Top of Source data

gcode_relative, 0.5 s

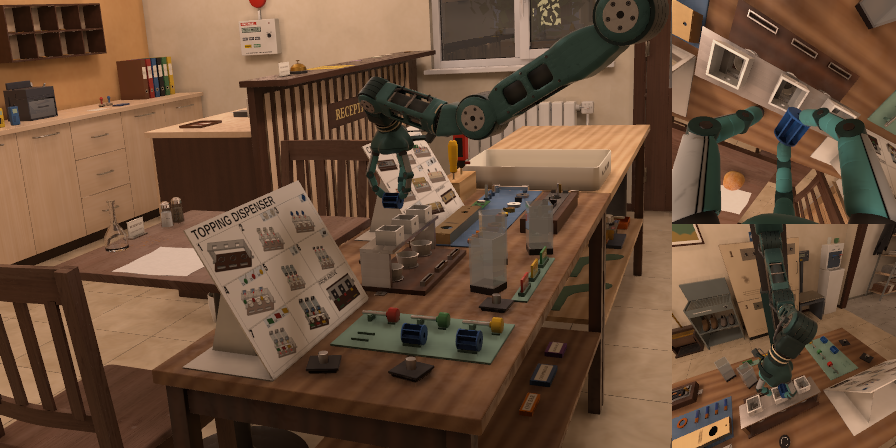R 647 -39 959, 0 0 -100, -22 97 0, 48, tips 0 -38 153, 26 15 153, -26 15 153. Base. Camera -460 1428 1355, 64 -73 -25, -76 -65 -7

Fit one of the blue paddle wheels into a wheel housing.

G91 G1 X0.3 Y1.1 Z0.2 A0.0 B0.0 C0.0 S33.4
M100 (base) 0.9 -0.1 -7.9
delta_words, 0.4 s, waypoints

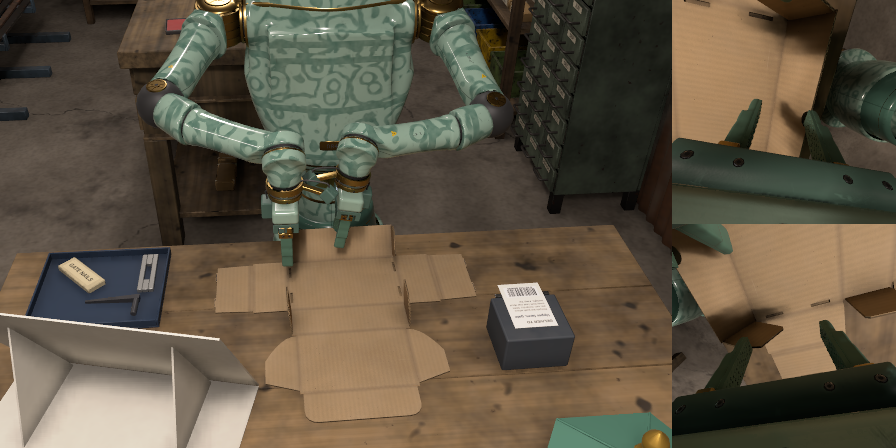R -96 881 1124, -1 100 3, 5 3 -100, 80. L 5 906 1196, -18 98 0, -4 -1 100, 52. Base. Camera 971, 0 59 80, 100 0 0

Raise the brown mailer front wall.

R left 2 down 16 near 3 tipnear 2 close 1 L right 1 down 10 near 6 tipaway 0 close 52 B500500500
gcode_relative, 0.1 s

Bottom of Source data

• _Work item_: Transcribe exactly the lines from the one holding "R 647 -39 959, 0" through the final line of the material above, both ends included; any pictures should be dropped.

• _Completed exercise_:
R 647 -39 959, 0 0 -100, -22 97 0, 48, tips 0 -38 153, 26 15 153, -26 15 153. Base. Camera -460 1428 1355, 64 -73 -25, -76 -65 -7

Fit one of the blue paddle wheels into a wheel housing.

G91 G1 X0.3 Y1.1 Z0.2 A0.0 B0.0 C0.0 S33.4
M100 (base) 0.9 -0.1 -7.9
delta_words, 0.4 s, waypoints

R -96 881 1124, -1 100 3, 5 3 -100, 80. L 5 906 1196, -18 98 0, -4 -1 100, 52. Base. Camera 971, 0 59 80, 100 0 0

Raise the brown mailer front wall.

R left 2 down 16 near 3 tipnear 2 close 1 L right 1 down 10 near 6 tipaway 0 close 52 B500500500
gcode_relative, 0.1 s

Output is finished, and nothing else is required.